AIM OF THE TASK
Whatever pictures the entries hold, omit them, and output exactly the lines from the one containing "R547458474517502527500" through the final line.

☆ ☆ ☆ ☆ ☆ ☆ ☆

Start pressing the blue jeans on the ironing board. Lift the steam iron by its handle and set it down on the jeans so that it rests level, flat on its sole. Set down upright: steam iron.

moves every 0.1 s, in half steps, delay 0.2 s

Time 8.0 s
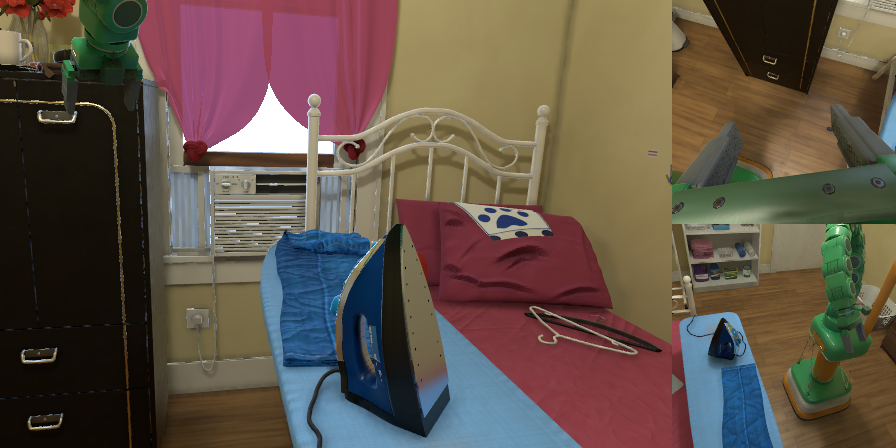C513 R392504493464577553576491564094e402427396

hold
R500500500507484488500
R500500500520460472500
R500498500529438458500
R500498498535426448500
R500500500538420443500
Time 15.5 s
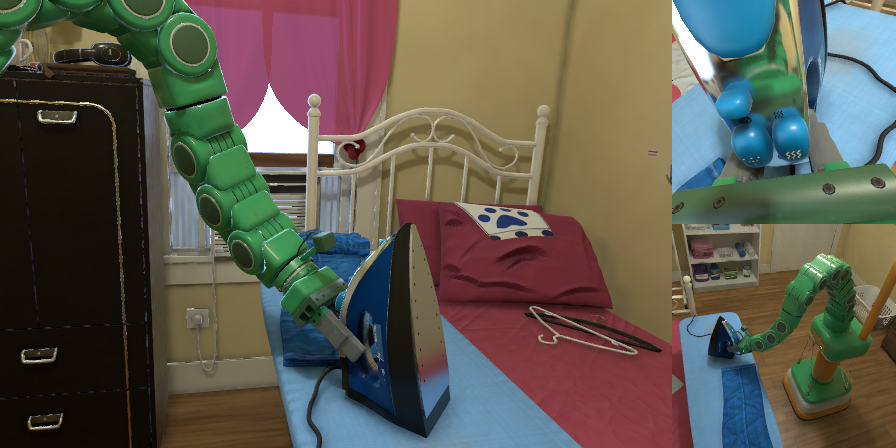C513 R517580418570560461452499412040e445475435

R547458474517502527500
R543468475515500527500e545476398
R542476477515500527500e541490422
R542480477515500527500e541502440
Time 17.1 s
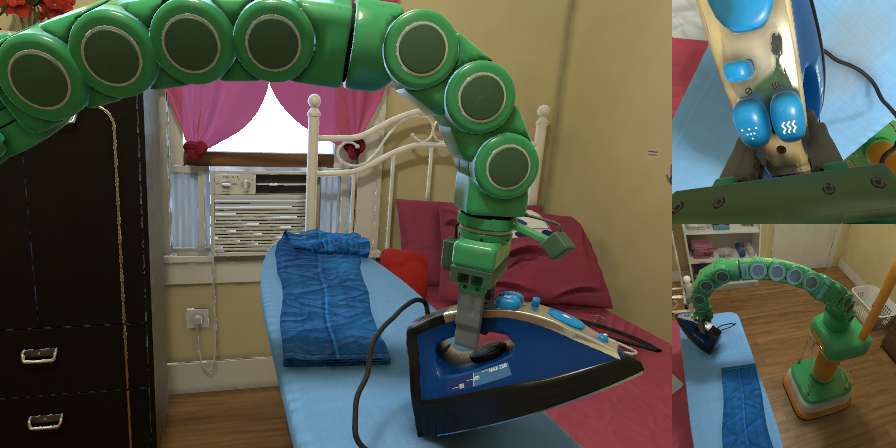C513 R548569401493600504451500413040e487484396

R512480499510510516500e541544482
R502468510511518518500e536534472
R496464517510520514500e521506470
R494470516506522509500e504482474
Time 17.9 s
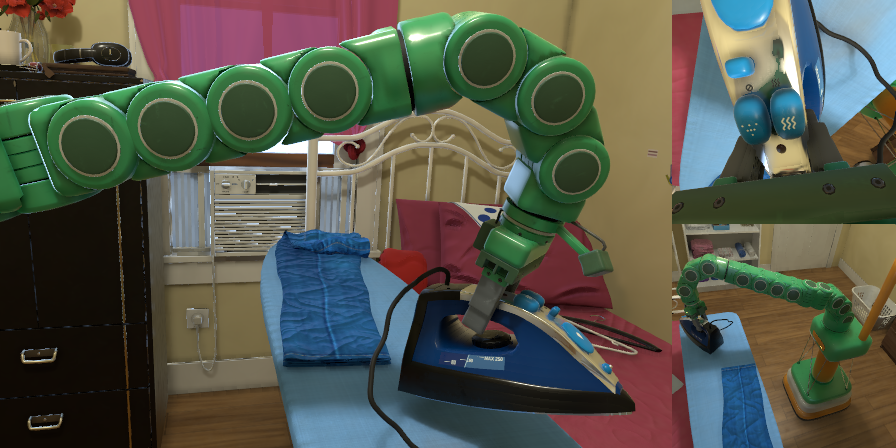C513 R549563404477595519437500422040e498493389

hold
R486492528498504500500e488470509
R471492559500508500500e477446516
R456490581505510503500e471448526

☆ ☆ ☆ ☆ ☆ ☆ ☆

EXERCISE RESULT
R547458474517502527500
R543468475515500527500e545476398
R542476477515500527500e541490422
R542480477515500527500e541502440
Time 17.1 s
C513 R548569401493600504451500413040e487484396

R512480499510510516500e541544482
R502468510511518518500e536534472
R496464517510520514500e521506470
R494470516506522509500e504482474
Time 17.9 s
C513 R549563404477595519437500422040e498493389

hold
R486492528498504500500e488470509
R471492559500508500500e477446516
R456490581505510503500e471448526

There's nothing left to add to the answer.